- The paper's main contribution is a two-phase iterative framework that robustly identifies both observed and latent causal relationships in multivariate Hawkes processes.
- The methodology leverages discrete-time approximations, rank constraints, and path-based symmetry conditions to infer causal structures amid latent confounders.
- Experimental results on synthetic and real-world datasets demonstrate the framework's superior performance over existing methods in complex partially observed systems.
Causal Structure Learning in Hawkes Processes with Complex Latent Confounder Networks
Introduction
The paper "Causal Structure Learning in Hawkes Processes with Complex Latent Confounder Networks" (2508.11727) focuses on addressing the challenges in causal discovery within multivariate Hawkes processes, particularly in the presence of complex latent confounder networks. The authors recognize that many existing methods for inferring causal structures in Hawkes processes assume full observability of subprocesses, which is often an unrealistic assumption in real-world scenarios where some processes remain latent.
To handle this, the paper introduces a novel two-phase iterative framework designed to identify both observed and latent subprocesses and infer causal influences between them. The approach leverages rank constraints and path-based conditions within discretized data to achieve identifiability of causal structures, even when latent subprocesses act as confounders.
Multivariate Hawkes Process and Model Definition
Multivariate Hawkes processes are defined as self-exciting point processes capable of capturing temporal dependencies through intensity functions. Each subprocess within the model interacts through a defined excitation function, which measures dependencies among events. The authors propose a Partially Observed Multivariate Hawkes Process-based Causal Model (PO-MHP), which accommodates both observed and latent subprocesses in a directed causal graph.
The model representation is grounded in a discrete-time approximation, which transforms the continuous-time dynamics of Hawkes processes into a linear autoregressive form. This transformation allows for more straightforward analysis and inference by utilizing cross-covariance statistics of discretized event data.
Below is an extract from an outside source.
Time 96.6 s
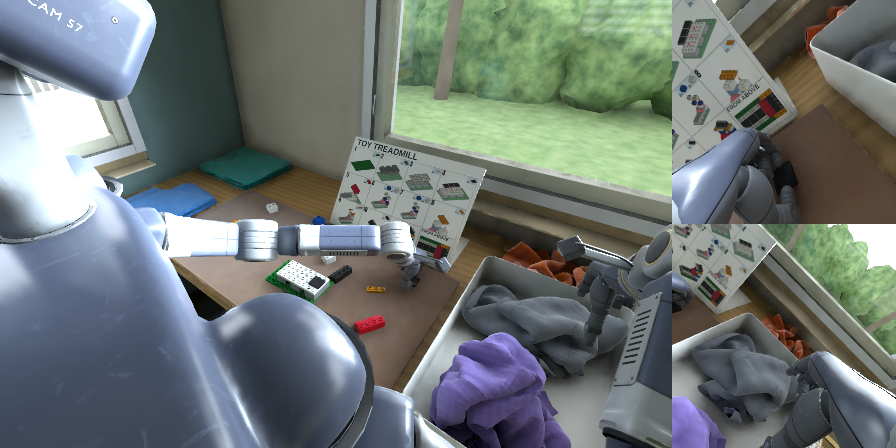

Identifying Latent Subprocesses and Causal Influences
The critical contribution of the paper is the methodology for identifying latent confounder subprocesses and their causal influences in the network. By adopting path-based symmetry conditions and leveraging the inherent linear model properties of discretized Hawkes processes, the framework establishes rank-deficiency conditions that indicate the presence of latent subprocesses.
A significant portion of the paper discusses the theoretical underpinnings of these conditions, demonstrating how observed rank patterns support the inference of both observed and latent causal relations. This approach enables the identification of latent confounders when their observed effects reflect surplus rank-one contributions in the data.
Algorithmic Implementation
The proposed algorithm operates in two main phases. In Phase I, the focus is on inferring causal relationships among the observed subprocesses, using rank conditions to constrain potential parent set candidates. In Phase II, the framework systematically uncovers latent confounder subprocesses through pattern-based analysis of observed variable interactions.
Each phase iteratively refines the causal graph by alternately leveraging discovered relationships and identifying new latent subprocesses for further analysis. The authors present detailed proofs demonstrating the identifiability guarantees of their approach, noting the robustness and reliability of this method in complex partially observed systems.
Experimental Evaluation
The paper's experimental validation includes tests on synthetic datasets, curated to reflect various structural configurations of Hawkes processes, both fully and partially observed. These experiments illustrate the efficacy of the method when benchmarked against existing techniques like Structural Hawkes Processes (SHP) and Rank-based Learning.
Through scenarios illustrating larger causal graphs, latent confounder intricacies, and adjustment to conditions like discretization granularity, the method consistently outshone baseline models. Furthermore, the algorithm's adaptability is demonstrated on a real-world cellular network alarm dataset, showcasing practical applicability and alignment with domain-expert validated ground truth.
Conclusion
This research presents a robust framework for discovering and learning causal structures within multivariate Hawkes processes. It effectively tackles the challenges posed by latent subprocesses by leveraging discrete-time representations and novel rank-based identifiability mechanisms. The method not only extends the boundaries of causal inference in partially observed networks but also provides a systematic approach applicable to various time-series datasets with potentially unobserved components.
Future research directions may focus on broader applications to other types of event-driven temporal data and exploring relaxation criteria to address scenarios where full identifiability may not be achievable.